We have a little transformer that interacts with Tesseract OCR and is able to extract text from image PDFs. Despite the fact that Tesseract does not do layout analysis this approach it's quite useful for generating some indexable text in documents that otherwise wouldn't be searchable at all.
The problem is that, due to Lucene's way of working, whenever a document is updated, whatever that updating changes, all the reindexing for this node is done again.
That might not be a big deal in a fast transformer, but OCR transforming can easily take over 10 seconds per page so executing a script that changes 1000 documents might keep your server busy easily for over 3 hours. This also implies that due to the batching strategy used in Alfresco for index writing you might not notice any "improvement" in your searches until all job is done. If you upload a "TXT/Office/PDF with Text" file right after the 1000 OCR requiring files have changed you won't be able to search for the content of your last file until all OCR ends…
Does SOLR indexing change this in any way ? Not sure, but I guess no as I suppose that the transformation process is always done in Alfresco server in a similar way. Someone can confirm ?

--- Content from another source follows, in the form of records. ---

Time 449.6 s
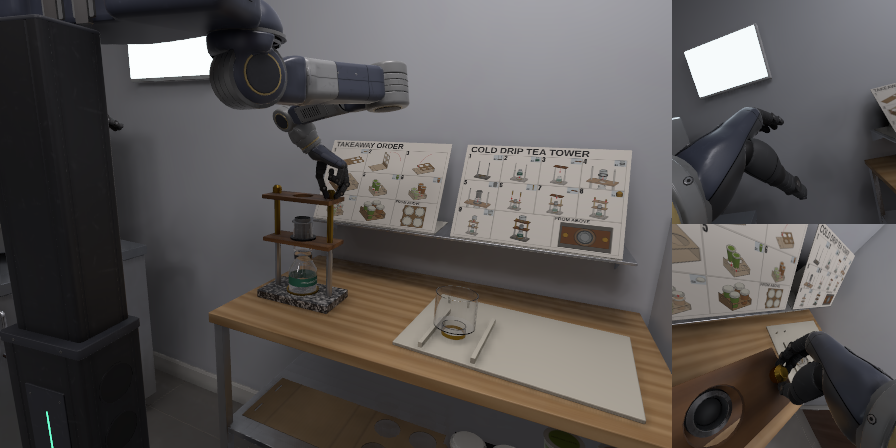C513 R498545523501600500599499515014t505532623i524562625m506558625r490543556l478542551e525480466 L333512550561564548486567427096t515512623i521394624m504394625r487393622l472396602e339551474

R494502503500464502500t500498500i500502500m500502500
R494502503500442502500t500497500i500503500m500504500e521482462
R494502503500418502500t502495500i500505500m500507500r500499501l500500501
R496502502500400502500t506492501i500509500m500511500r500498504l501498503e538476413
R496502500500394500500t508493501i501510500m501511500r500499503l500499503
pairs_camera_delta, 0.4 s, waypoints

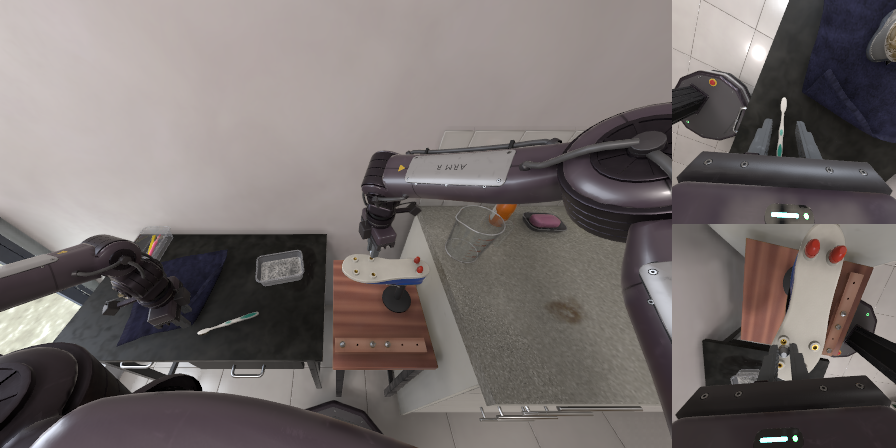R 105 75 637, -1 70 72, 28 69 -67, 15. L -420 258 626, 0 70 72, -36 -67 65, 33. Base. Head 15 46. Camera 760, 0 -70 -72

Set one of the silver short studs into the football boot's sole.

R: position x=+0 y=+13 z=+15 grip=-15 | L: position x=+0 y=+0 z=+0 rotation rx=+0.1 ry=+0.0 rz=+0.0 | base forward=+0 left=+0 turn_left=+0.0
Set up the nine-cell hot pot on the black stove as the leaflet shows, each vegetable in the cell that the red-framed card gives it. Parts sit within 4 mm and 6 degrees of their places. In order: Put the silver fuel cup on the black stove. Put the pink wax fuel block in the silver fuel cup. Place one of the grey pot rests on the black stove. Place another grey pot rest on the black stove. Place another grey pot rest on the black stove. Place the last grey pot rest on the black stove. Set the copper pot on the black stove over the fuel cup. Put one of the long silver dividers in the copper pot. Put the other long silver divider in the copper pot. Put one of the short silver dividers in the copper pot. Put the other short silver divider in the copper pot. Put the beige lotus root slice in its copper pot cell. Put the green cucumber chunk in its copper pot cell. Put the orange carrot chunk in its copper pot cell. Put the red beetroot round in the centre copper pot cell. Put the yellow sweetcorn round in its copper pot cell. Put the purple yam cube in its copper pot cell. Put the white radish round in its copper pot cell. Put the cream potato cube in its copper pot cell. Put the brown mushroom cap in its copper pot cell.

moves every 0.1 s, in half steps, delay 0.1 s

What I want to do to solve this is create an "ExternalizedTransformer". I intent to build a transformer that simply adds a text like "ExternalizedTransformerPending".
Then a secondary process/API or whatever would search those nodes and process/transform them to text. After processing them it would attach an aspect with a "bnv:extractedText" property that would "hold" the text.
Here comes the tricky part:
After updating obviously the transformer will fire again but this time "ExternalizedTransformer" should detect that "bnv:extractedText" exists and take its value as the payload for the transformer. From now on, whenever that node is updated the transformer will recover it's text payload from the property which should be "lightning fast".
Obviously I will need to complement this with a behaviour attached to versión update so that it deletes the "bnv:extractedText" property whenever there is a content change, but that doesn't seem like a big deal.
The problem is, how do I get a reference to the node being transformed ? Java transformers usually extend AbstractContentTransformer2, but with those ones you have access to a ContentReader, not the node itself. Having access to the node is essential for "the tricky part", If I can't detect the aspect I can't use this approach.
Any suggestion or idea ?
Thank you